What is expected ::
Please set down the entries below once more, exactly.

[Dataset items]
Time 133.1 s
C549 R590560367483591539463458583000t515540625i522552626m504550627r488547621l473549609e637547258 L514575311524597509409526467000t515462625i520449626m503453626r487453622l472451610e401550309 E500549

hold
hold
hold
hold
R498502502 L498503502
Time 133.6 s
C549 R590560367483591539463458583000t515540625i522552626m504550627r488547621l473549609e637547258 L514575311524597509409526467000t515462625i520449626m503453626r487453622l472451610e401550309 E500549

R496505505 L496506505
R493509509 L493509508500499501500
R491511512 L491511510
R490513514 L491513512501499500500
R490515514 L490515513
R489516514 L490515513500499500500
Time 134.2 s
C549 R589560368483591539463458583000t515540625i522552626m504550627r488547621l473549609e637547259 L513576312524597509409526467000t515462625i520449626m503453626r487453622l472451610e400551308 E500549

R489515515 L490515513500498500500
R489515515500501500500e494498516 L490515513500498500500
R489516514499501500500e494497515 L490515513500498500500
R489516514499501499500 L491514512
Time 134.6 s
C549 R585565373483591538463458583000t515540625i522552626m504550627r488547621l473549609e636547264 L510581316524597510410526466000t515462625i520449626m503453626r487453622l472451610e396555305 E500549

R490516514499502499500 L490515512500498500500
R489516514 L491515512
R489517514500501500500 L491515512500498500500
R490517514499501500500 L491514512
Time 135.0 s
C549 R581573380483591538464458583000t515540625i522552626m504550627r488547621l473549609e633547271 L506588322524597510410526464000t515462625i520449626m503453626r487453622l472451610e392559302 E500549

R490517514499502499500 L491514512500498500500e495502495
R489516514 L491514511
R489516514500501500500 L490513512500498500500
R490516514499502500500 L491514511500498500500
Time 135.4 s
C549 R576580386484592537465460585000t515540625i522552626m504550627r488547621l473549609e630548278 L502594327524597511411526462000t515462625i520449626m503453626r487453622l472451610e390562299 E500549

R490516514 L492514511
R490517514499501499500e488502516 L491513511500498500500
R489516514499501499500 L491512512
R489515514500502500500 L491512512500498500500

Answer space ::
Time 133.1 s
C549 R590560367483591539463458583000t515540625i522552626m504550627r488547621l473549609e637547258 L514575311524597509409526467000t515462625i520449626m503453626r487453622l472451610e401550309 E500549

hold
hold
hold
hold
R498502502 L498503502
Time 133.6 s
C549 R590560367483591539463458583000t515540625i522552626m504550627r488547621l473549609e637547258 L514575311524597509409526467000t515462625i520449626m503453626r487453622l472451610e401550309 E500549

R496505505 L496506505
R493509509 L493509508500499501500
R491511512 L491511510
R490513514 L491513512501499500500
R490515514 L490515513
R489516514 L490515513500499500500
Time 134.2 s
C549 R589560368483591539463458583000t515540625i522552626m504550627r488547621l473549609e637547259 L513576312524597509409526467000t515462625i520449626m503453626r487453622l472451610e400551308 E500549

R489515515 L490515513500498500500
R489515515500501500500e494498516 L490515513500498500500
R489516514499501500500e494497515 L490515513500498500500
R489516514499501499500 L491514512
Time 134.6 s
C549 R585565373483591538463458583000t515540625i522552626m504550627r488547621l473549609e636547264 L510581316524597510410526466000t515462625i520449626m503453626r487453622l472451610e396555305 E500549

R490516514499502499500 L490515512500498500500
R489516514 L491515512
R489517514500501500500 L491515512500498500500
R490517514499501500500 L491514512
Time 135.0 s
C549 R581573380483591538464458583000t515540625i522552626m504550627r488547621l473549609e633547271 L506588322524597510410526464000t515462625i520449626m503453626r487453622l472451610e392559302 E500549

R490517514499502499500 L491514512500498500500e495502495
R489516514 L491514511
R489516514500501500500 L490513512500498500500
R490516514499502500500 L491514511500498500500
Time 135.4 s
C549 R576580386484592537465460585000t515540625i522552626m504550627r488547621l473549609e630548278 L502594327524597511411526462000t515462625i520449626m503453626r487453622l472451610e390562299 E500549

R490516514 L492514511
R490517514499501499500e488502516 L491513511500498500500
R489516514499501499500 L491512512
R489515514500502500500 L491512512500498500500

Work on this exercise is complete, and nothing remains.